As Wired notes, the judgment blows a hole in the AI industry’s fair use defense. The industry has used fair use (the same parody laws that birthed “Dumb Starbucks“) to claim that what they do, e.g., scraping original information from the internet and spitting out a summary, is legal. However, the judge found that it was not substantially transformative, meaning it had no “further purpose or different character” from its commercial competitor, Westlaw.

“There is nothing that Thomson Reuters created that Ross could not have created for itself,” Bibas continues, “or hired LegalEase to create for it without infringing Thomson Reuters’s copyrights.”

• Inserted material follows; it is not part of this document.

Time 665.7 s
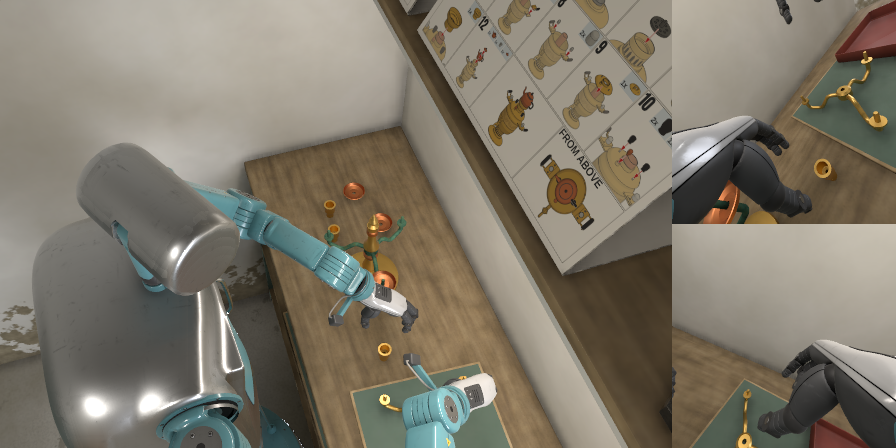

The case mostly came down to “headnotes,” which summarize and organize key points of law through its Key Number System. Judicial opinions aren’t copyrighted, but people made Westlaw’s headnotes. Ross created a search engine using AI and asked Westlaw to license content to train the system. When Westlaw refused, Ross went to another competitor, LegalEase, for training data. LegalEase gave the lawyers doing the training “a guide explaining how to create training data using Westlaw headnotes” while telling them not to copy and paste the information. The judge found that Ross infringed thousands of headnotes. Likening the situation to a sculpture, Judge Bibas writes that “a block of raw marble […] is not copyrightable.” However, a sculptor chiseling the marble into a sculpture is. A headnote “is a carefully chosen fraction of the whole. Identifying which words matter and chiseling away the surrounding mass express the editor’s idea” about what’s important. “Editorial expression has enough ‘creative spark’ to be original.”

The case is likely the first significant blow to the AI industry’s legal war against copyright because the fair use defense would be useless. There are dozens of such cases in the U.S. and around the world at the moment. For its part, Ross Intelligence shut down in 2021 because of litigation costs. Unfortunately, the other companies currently trying to get users to use unreliable, hallucinating computer programs have all the money in the world and seemingly control the U.S. government.